Tecnicamente, cada sistema é propriedade de uma equipe, e na prática, a maior parte das equipes possui vários sistemas. Mas temos um modelo de “código livre interno”, e nossa cultura é mais sobre compartilhar do que possuir. Vamos supor que a Equipe 1 precise que algo seja feito no sistema B, que é de responsabilidade da Equipe 2. Tipicamente, a Equipe 1 pediria para a Equipe 2 fazer a implementação, entretanto, se a Equipe 2 não tem tempo ou tem outras prioridades, a Equipe 1 não precisa necessariamente esperar – nós odiamos esperar!

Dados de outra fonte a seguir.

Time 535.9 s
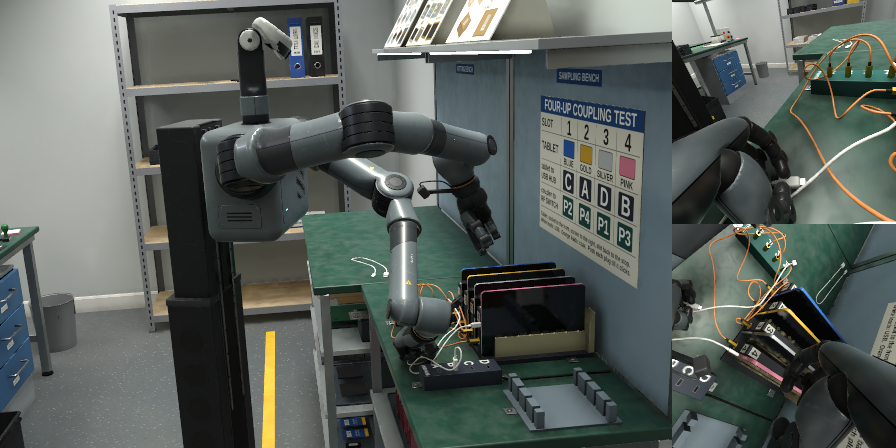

Eles podem modificar o código eles mesmos e depois pedir que a Equipe 2 revise as alterações.
Qualquer um pode editar qualquer código, mas temos uma cultura de revisão de código por pares. Isso melhora a nossa qualidade e, mais importante, distribui o conhecimento. Ao longo do tempo, nós evoluímos guias de design, padrões de código e outras coisas para reduzir a fricção de engenharia, mas somente quando necessário. Então, numa escala de autoritário até liberal, nós definitivamente estamos mais para o lado liberal.

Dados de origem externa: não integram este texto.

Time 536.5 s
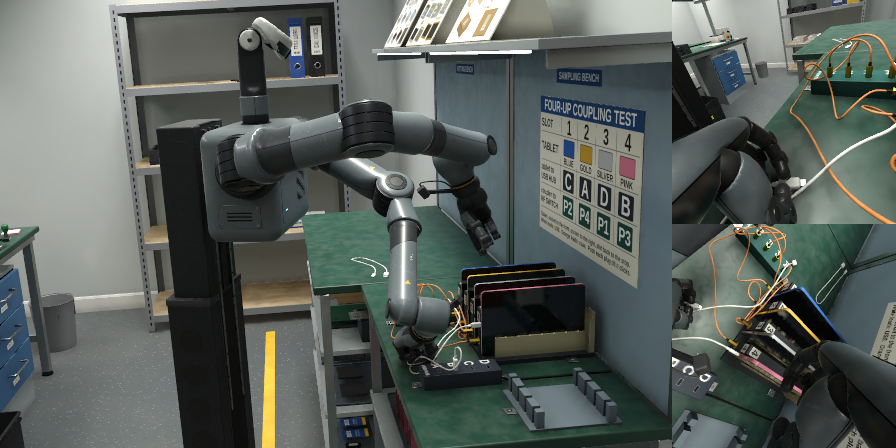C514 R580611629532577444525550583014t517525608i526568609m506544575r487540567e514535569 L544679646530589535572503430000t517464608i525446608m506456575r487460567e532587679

Pessoas e Cultura de Respeito
Nada disso funcionaria se não fossem pelas pessoas. Temos uma cultura muito forte de respeito mútuo. Com frequência, escuto comentários como: “Meus colegas são demais!” As pessoas geralmente creditam uns aos outros por ótimos trabalhos e raramente tomam crédito para si próprias. Considerando quantos talentos temos aqui, temos surpreendentemente poucos egos.
Uma realização comum de novos contratados é que a autonomia pode ser um pouco assustadora no início. Você e seus colegas de equipe precisam encontrar suas próprias soluções; ninguém vai dizer a vocês o que fazer. Mas, se pedir ajuda, você vai receber bastante e rapidamente. Há um respeito genuíno pelo fato de que estamos todos juntos nesse barco e precisamos nos ajudar mutuamente.